Ce danger n'est pourtant pas un problème fondamental: une fois
la crise passée et de nombreuses personnes ruinées, le même
système peut se relever et reprendre son fonctionnement sur des
bases quantitatives plus saines, en se promettant (une fois de plus) de
ne plus jamais sombrer dans un tel endettement.
Le deuxième est plus profond: c'est l'effet de la virtualisation
prochaine de la monnaie et de l'économie. Si la liberté de
communication est respectée, la nature virtuelle incontrôlable
de la monnaie va bientôt rendre vaines les recettes
actuelles de stabilisation monétaire en frappant d'obsolescence
le concept de masse monétaire sur lequel elles reposent.
Dans la revue Alternatives Economiques hors-série n°45,
p.60, on peut lire par exemple: "La monnaie a besoin d'être homogène,
d'obéir à une logique de monopole pour fonctionner correctement";
"le problème, avec la monnaie électronique, c'est que ces
outils [de gestion de la monnaie par l'Etat] ne s'appliquent plus: la monnaie
devient capable d'échapper à l'action des banque centrales";
"Pour l'instant, il est très difficile d'imaginer comment les banques
centrales pourraient conserver le contrôle de la création
monétaire sur Internet. En réfléchissant, on s'aperçoit
qu'il n'y a probablement guère qu'une solution: un système
de paiement unique à l'échelle mondiale". Ce avec quoi je
ne suis pas d'accord, puisque je pense que des monnaies libres peuvent
être stables, mais à condition de les fonder sur une logique
nouvelle et rigoureuse.
L'imperfection fondamentale du système monétaire sera alors intenable: ou bien il engendrera à nouveau des crises monétaires face auxquelles on n'aura plus de remèdes (faute d'étalon-or, ces crises n'auront plus de raisons d'être cycliques, elles deviendront conjoncturelles et chaotiques), ou bien on mettra en place de nouveaux mécanismes de stabilité monétaire plus fiables ; en tout cas, le système deviendra soit plus stable soit moins stable. Il me semble peu probable que les gouvernements actuels adopteront un système vraiment cohérent, du fait de leur inertie.
Bien sûr, au risque général d'instabilité peuvent toujours s'ajouter des évènements imprévus poussant effectivement telle ou telle monnaie en l'un ou l'autre sens, style attentats du WTC, tempêtes et catastrophes écologiques, etc...
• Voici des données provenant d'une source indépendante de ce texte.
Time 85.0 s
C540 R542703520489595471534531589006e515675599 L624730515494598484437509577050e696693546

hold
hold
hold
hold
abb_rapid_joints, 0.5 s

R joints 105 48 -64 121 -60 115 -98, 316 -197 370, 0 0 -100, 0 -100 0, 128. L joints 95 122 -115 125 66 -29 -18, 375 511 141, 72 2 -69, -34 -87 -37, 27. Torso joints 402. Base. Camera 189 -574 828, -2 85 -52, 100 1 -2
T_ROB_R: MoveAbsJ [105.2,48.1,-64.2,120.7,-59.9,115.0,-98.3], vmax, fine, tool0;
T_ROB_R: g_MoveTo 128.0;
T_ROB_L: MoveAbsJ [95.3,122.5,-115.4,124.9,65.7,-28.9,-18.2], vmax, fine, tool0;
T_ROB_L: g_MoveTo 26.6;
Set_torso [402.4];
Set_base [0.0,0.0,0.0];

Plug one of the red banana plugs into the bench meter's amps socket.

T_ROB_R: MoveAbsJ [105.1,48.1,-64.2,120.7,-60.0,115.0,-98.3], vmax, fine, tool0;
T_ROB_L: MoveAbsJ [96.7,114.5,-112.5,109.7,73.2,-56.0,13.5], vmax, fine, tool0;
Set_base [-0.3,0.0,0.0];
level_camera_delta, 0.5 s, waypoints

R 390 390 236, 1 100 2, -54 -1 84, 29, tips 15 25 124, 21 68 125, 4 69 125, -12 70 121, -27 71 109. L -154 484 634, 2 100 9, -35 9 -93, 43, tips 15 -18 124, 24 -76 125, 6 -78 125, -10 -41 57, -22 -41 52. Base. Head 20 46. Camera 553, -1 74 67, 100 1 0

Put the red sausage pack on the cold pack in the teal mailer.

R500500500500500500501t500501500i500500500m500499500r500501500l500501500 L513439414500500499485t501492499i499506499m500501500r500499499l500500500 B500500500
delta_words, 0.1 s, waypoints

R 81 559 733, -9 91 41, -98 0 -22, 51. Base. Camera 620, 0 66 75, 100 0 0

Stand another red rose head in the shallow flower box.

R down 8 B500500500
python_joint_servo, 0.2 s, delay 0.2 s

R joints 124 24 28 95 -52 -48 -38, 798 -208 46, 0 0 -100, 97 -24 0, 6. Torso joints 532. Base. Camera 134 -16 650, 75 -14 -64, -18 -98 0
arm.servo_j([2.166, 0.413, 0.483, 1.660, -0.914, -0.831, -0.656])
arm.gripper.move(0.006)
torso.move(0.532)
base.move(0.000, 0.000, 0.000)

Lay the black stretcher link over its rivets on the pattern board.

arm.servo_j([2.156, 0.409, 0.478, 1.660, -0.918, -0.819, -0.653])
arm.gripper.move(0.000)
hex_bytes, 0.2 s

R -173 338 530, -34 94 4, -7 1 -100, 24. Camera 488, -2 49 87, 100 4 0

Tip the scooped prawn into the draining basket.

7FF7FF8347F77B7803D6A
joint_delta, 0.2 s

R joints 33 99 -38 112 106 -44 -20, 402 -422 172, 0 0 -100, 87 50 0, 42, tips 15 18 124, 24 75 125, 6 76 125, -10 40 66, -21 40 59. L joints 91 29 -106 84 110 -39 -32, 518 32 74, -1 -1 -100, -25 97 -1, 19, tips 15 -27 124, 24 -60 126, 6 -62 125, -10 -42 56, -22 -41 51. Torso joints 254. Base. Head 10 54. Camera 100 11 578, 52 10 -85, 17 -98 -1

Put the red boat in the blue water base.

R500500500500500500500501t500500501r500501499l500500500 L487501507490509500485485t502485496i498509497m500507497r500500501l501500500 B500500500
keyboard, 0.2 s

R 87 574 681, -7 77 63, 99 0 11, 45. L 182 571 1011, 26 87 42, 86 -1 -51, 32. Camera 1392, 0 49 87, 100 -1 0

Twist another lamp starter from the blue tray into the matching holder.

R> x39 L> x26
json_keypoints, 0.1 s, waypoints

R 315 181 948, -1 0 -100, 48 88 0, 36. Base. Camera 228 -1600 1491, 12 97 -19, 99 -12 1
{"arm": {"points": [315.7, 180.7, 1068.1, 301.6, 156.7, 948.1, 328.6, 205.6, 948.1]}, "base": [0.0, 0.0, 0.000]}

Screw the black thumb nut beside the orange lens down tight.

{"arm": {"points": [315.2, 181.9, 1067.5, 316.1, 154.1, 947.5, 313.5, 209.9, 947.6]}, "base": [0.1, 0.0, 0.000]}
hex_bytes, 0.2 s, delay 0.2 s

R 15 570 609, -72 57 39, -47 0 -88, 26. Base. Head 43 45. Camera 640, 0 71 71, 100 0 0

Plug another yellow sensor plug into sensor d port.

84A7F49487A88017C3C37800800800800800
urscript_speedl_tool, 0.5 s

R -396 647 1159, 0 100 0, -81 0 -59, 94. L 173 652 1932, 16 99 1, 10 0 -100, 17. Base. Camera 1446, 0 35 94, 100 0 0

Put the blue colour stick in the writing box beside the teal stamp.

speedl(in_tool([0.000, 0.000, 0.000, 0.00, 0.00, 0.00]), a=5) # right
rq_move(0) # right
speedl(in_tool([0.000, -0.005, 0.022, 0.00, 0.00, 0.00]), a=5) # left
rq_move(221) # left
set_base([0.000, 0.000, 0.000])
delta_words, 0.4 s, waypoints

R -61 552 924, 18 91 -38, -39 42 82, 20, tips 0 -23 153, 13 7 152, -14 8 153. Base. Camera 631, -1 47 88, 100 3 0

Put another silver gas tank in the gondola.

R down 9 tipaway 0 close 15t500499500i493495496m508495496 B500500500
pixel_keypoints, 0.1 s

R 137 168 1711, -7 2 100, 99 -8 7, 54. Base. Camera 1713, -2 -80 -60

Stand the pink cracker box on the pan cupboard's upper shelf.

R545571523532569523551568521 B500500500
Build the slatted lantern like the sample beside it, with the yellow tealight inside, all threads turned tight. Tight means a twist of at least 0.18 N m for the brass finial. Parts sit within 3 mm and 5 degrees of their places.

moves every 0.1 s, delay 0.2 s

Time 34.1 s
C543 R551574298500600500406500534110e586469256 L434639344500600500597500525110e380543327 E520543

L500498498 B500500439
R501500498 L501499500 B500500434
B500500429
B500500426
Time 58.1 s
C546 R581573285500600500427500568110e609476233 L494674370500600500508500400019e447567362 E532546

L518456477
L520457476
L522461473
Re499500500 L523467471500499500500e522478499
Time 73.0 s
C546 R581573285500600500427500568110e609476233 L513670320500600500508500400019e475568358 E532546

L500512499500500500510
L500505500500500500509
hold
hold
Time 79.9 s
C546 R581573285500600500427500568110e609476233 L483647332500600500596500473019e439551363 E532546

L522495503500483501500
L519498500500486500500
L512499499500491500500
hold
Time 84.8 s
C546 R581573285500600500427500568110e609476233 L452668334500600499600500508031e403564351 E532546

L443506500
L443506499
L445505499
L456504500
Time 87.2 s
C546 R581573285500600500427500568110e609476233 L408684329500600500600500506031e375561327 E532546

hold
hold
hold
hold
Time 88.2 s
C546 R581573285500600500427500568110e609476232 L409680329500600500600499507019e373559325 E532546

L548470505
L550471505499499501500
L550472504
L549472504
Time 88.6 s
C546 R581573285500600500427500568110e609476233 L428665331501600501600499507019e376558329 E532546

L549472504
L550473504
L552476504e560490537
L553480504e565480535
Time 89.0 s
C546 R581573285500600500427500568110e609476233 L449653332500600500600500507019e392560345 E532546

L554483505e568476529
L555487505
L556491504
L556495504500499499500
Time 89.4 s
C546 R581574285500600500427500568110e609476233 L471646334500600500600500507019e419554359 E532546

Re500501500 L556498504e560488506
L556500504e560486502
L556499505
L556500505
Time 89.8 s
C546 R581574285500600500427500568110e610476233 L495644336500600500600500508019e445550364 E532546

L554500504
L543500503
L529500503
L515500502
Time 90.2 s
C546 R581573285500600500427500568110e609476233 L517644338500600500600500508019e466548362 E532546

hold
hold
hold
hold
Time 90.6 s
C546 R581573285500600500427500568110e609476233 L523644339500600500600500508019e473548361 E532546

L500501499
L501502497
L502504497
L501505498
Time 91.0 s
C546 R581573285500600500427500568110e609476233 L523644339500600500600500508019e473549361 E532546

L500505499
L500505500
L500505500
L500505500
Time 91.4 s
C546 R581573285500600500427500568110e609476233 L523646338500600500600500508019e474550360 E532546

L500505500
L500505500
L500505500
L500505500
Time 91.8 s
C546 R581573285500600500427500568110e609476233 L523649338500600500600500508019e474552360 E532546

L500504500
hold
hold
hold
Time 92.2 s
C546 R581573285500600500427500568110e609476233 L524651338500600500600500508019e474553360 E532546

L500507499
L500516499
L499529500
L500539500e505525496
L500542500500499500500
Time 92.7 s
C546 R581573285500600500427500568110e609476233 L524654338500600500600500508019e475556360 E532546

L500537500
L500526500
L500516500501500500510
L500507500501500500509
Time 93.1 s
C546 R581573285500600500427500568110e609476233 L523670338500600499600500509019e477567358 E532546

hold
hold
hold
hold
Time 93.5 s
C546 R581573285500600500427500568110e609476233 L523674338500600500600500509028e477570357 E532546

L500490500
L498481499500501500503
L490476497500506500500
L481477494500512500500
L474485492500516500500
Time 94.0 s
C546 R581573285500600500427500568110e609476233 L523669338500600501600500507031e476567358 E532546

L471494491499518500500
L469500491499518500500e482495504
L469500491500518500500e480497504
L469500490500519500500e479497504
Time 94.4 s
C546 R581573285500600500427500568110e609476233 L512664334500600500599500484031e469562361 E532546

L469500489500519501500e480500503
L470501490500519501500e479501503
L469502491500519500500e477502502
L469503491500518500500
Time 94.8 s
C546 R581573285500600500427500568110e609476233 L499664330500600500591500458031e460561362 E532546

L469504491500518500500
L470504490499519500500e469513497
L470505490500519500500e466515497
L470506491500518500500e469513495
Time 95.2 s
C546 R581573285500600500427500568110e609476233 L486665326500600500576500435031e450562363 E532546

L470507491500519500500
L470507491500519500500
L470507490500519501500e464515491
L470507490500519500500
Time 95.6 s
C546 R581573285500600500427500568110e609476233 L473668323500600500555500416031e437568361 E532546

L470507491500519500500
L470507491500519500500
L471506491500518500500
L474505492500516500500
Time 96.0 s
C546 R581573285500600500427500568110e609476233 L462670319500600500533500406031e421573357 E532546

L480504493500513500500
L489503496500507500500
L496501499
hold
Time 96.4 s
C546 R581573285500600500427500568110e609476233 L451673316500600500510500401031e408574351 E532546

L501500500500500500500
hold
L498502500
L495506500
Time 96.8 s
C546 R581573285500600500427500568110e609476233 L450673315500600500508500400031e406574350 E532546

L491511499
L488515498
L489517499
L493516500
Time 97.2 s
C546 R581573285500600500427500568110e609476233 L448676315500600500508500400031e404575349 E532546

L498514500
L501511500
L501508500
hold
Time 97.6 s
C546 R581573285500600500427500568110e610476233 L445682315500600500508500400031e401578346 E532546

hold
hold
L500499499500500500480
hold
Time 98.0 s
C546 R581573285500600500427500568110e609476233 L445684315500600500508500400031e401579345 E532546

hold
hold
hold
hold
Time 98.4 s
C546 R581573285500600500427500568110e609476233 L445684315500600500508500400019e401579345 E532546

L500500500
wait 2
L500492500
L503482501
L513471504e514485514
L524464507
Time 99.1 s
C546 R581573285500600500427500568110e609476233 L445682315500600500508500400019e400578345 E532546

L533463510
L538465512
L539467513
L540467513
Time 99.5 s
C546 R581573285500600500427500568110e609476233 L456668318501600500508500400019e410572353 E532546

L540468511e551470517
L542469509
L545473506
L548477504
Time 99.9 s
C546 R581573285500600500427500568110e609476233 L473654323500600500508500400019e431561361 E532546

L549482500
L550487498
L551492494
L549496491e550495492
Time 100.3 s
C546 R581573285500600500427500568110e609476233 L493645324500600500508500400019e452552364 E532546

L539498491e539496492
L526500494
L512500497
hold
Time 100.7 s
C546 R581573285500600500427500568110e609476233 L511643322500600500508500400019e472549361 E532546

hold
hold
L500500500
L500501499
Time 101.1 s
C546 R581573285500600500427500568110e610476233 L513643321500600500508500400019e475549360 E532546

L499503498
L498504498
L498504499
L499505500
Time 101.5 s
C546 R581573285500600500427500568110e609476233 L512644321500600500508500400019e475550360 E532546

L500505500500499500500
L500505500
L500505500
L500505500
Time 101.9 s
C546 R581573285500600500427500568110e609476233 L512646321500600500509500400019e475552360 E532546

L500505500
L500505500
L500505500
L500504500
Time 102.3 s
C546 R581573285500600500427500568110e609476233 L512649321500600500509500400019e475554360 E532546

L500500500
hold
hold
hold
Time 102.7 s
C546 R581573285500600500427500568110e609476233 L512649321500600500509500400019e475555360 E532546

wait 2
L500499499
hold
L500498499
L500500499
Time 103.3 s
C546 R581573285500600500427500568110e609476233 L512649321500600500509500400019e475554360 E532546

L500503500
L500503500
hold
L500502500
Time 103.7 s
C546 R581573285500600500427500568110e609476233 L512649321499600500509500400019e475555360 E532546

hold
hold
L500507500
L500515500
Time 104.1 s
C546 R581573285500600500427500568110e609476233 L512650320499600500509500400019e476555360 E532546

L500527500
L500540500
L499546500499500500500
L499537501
Jusqu'à maintenant, l'économie était en grande
partie officielle et les impôts pouvaient s'y exercer, parce que
les marchés habitaient le domaine public : pour vendre il fallait
un magasin, et les marchandises vendues étaient celles exposées
dans le magasin.
Pour travailler, il fallait un local en forme de lieu de travail, et
les travailleurs étaient les gens qui pénétraient
ce lieu.
Dorénavant, il suffira d'interagir chez soi avec un appareil
électronique relié aux autoroutes de l'information, aussi
bien pour travailler que pour faire son shopping.
Car le shopping c'est deux choses: d'abord on fait son choix et ensuite
on ramène chez soi.
Pour faire son choix, ça pourra être plus rapide de chez
soi si les appareils électroniques sont assez puissants et polyvalents
pour donner des objets à vendre une image réaliste complète.
Pour ramener les choses chez soi, le transport effectué actuellement
par le client comporte un gaspillage d'énergie assez important,
puisqu'on fait l'aller à vide et qu'on ne revient qu'avec quelques
objets. C'est un gaspillage de temps pour le client et d'énergie
pour les véhicules. Il serait beaucoup plus rentable qu'une camionnette
fasse la tournée des distributions entre plusieurs clients suivant
un trajet optimisé par ordinateur.
Mais, que le transport soit fait par le client ou le vendeur, rien
ne les force à le déclarer comme professionnel s'ils se sont
mis d'accord là-dessus: un véhicule privé peut faire
l'affaire.
Ou encore il peut y avoir des sortes de boutiques ou mini-entrepôts
du coin de la rue qui recevraient en bloc des livraisons des commandes
effectuées par les habitants de la rue. Ils signaleraient électroniquement
aux clients qu'ils peuvent venir chercher leur marchandise (utile en cas
d'absence ou d'indisposition momentanée du client)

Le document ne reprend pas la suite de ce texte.